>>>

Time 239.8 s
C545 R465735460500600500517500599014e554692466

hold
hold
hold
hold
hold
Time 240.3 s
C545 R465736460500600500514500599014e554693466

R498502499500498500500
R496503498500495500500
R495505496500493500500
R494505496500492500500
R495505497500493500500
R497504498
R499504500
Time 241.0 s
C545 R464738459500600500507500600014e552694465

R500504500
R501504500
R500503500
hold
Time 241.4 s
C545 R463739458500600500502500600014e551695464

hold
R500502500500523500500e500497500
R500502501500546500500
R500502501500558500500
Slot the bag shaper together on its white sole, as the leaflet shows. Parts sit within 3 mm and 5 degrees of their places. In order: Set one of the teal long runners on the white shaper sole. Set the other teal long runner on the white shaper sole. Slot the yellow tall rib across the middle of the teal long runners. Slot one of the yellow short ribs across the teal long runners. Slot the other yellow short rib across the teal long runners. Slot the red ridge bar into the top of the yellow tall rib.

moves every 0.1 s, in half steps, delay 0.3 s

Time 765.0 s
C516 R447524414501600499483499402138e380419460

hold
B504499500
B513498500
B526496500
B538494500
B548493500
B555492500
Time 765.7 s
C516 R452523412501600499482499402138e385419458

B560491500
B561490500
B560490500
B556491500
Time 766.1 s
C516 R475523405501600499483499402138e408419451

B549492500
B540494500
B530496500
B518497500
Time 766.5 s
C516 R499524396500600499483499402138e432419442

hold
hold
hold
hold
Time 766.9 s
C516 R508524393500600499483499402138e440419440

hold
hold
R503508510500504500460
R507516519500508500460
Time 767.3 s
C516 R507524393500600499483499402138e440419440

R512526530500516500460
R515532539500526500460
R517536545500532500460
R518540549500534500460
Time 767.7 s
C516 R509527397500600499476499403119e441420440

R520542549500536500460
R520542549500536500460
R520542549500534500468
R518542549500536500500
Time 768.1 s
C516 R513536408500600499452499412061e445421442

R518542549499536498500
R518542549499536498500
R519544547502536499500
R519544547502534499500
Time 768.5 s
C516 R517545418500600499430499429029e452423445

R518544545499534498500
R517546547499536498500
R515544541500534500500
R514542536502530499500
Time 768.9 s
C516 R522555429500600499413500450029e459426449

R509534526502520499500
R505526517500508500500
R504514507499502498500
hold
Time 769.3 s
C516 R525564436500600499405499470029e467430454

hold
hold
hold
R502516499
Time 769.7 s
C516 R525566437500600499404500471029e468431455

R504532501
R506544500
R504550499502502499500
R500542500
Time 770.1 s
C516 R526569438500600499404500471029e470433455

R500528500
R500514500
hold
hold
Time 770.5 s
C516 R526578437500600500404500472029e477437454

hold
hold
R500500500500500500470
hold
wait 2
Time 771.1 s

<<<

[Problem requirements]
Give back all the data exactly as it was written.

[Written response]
Time 239.8 s
C545 R465735460500600500517500599014e554692466

hold
hold
hold
hold
hold
Time 240.3 s
C545 R465736460500600500514500599014e554693466

R498502499500498500500
R496503498500495500500
R495505496500493500500
R494505496500492500500
R495505497500493500500
R497504498
R499504500
Time 241.0 s
C545 R464738459500600500507500600014e552694465

R500504500
R501504500
R500503500
hold
Time 241.4 s
C545 R463739458500600500502500600014e551695464

hold
R500502500500523500500e500497500
R500502501500546500500
R500502501500558500500
Slot the bag shaper together on its white sole, as the leaflet shows. Parts sit within 3 mm and 5 degrees of their places. In order: Set one of the teal long runners on the white shaper sole. Set the other teal long runner on the white shaper sole. Slot the yellow tall rib across the middle of the teal long runners. Slot one of the yellow short ribs across the teal long runners. Slot the other yellow short rib across the teal long runners. Slot the red ridge bar into the top of the yellow tall rib.

moves every 0.1 s, in half steps, delay 0.3 s

Time 765.0 s
C516 R447524414501600499483499402138e380419460

hold
B504499500
B513498500
B526496500
B538494500
B548493500
B555492500
Time 765.7 s
C516 R452523412501600499482499402138e385419458

B560491500
B561490500
B560490500
B556491500
Time 766.1 s
C516 R475523405501600499483499402138e408419451

B549492500
B540494500
B530496500
B518497500
Time 766.5 s
C516 R499524396500600499483499402138e432419442

hold
hold
hold
hold
Time 766.9 s
C516 R508524393500600499483499402138e440419440

hold
hold
R503508510500504500460
R507516519500508500460
Time 767.3 s
C516 R507524393500600499483499402138e440419440

R512526530500516500460
R515532539500526500460
R517536545500532500460
R518540549500534500460
Time 767.7 s
C516 R509527397500600499476499403119e441420440

R520542549500536500460
R520542549500536500460
R520542549500534500468
R518542549500536500500
Time 768.1 s
C516 R513536408500600499452499412061e445421442

R518542549499536498500
R518542549499536498500
R519544547502536499500
R519544547502534499500
Time 768.5 s
C516 R517545418500600499430499429029e452423445

R518544545499534498500
R517546547499536498500
R515544541500534500500
R514542536502530499500
Time 768.9 s
C516 R522555429500600499413500450029e459426449

R509534526502520499500
R505526517500508500500
R504514507499502498500
hold
Time 769.3 s
C516 R525564436500600499405499470029e467430454

hold
hold
hold
R502516499
Time 769.7 s
C516 R525566437500600499404500471029e468431455

R504532501
R506544500
R504550499502502499500
R500542500
Time 770.1 s
C516 R526569438500600499404500471029e470433455

R500528500
R500514500
hold
hold
Time 770.5 s
C516 R526578437500600500404500472029e477437454

hold
hold
R500500500500500500470
hold
wait 2
Time 771.1 s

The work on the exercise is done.